Accurate precipitation data are the basis for hydro-climatological studies. As a highly populated river basin, with the biggest inland fishery in Southeast Asia, freshwater dynamics is extremely important for the Mekong River Basin (MB). This study focuses on evaluating the reliability of existing gridded precipitation datasets both from satellite and reanalysis, with a ground observations-based gridded precipitation dataset as the reference.
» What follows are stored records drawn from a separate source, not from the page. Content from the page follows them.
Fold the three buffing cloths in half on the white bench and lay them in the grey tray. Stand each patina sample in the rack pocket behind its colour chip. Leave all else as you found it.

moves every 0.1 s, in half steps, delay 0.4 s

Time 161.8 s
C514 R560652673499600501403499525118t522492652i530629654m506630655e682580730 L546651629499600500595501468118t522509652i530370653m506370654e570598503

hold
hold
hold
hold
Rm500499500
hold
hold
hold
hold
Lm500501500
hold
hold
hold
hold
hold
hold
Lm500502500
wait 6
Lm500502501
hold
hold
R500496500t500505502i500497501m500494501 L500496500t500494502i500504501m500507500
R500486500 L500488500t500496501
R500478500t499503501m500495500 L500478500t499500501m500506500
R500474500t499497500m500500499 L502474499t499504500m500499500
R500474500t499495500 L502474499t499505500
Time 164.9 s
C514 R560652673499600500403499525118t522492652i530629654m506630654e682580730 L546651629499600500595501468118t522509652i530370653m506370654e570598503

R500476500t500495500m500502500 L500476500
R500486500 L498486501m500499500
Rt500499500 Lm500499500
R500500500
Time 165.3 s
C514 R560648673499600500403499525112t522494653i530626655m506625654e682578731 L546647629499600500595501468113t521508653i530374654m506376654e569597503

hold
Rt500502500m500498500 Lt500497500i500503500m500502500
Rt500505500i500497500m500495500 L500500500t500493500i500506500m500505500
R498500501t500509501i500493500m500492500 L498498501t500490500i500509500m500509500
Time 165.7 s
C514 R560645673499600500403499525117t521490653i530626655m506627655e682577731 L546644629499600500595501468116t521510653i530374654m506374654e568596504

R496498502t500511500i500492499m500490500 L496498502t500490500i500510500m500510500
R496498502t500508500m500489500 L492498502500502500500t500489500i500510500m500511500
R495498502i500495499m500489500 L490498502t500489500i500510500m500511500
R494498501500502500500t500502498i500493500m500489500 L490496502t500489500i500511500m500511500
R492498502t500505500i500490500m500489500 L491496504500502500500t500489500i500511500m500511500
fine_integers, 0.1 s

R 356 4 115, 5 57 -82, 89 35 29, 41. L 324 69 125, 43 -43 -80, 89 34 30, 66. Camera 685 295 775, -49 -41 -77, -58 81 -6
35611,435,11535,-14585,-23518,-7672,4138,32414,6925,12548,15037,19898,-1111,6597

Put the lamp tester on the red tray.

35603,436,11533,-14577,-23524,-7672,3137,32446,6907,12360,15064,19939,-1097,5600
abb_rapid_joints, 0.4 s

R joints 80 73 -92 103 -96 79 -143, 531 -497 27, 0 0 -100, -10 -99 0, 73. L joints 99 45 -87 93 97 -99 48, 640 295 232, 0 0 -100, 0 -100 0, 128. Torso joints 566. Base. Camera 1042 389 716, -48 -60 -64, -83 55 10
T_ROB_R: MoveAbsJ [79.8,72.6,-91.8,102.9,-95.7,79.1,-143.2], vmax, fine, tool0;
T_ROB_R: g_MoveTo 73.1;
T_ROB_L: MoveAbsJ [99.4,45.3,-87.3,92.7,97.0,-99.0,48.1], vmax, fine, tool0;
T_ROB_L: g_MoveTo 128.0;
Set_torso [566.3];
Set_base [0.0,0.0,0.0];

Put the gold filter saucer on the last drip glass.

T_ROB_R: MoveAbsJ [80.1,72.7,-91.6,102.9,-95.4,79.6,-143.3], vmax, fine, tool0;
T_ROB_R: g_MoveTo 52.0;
Two satellite products (Tropical Rainfall Measuring Mission [TRMM] and the Precipitation Estimation from Remote Sensing Information using an Artificial Neural NetworkClimate Data Record [PERSIANN-CDR]), as well as three reanalysis products (Modern-Era Retrospective analysis for Research and Applications [MERRA2], the European Centre for Medium-Range Weather Forecasts interim reanalysis [ERA-Interim], and the Climate Forecast System Reanalysis [CFSR]) were compared with the Asian PrecipitationHighly Resolved Observational Data Integration Towards Evaluation of Water Resources (APHRODITE) over the MB. The APHRODITE was chosen as the reference for the comparison because it was developed based on ground observations and has also been selected as reference data in previous studies. Results show that most of the assessed datasets are able to capture the major climatological characteristics of precipitation in the MB for the 10-year study period (1998-2007). Generally, both satellite data (TRMM and PERSIANN-CDR) show higher reliability than reanalysis products at both spatial and temporal scales across the MB, with the TRMM outperforming when compared to the PERSIANN-CDR. For the reanalysis products, MERRA2 is more reliable in terms of temporal variability, but with some underestimation of precipitation. The other two reanalysis products CFSR and ERA-Interim are relatively unreliable due to large overestimations. CFSR is better positioned to capture the spatial variability of precipitation, while ERA-Interim shows inconsistent spatial patterns but more realistically resembles the daily precipitation probability. These findings have practical implications for future hydro-climatological studies.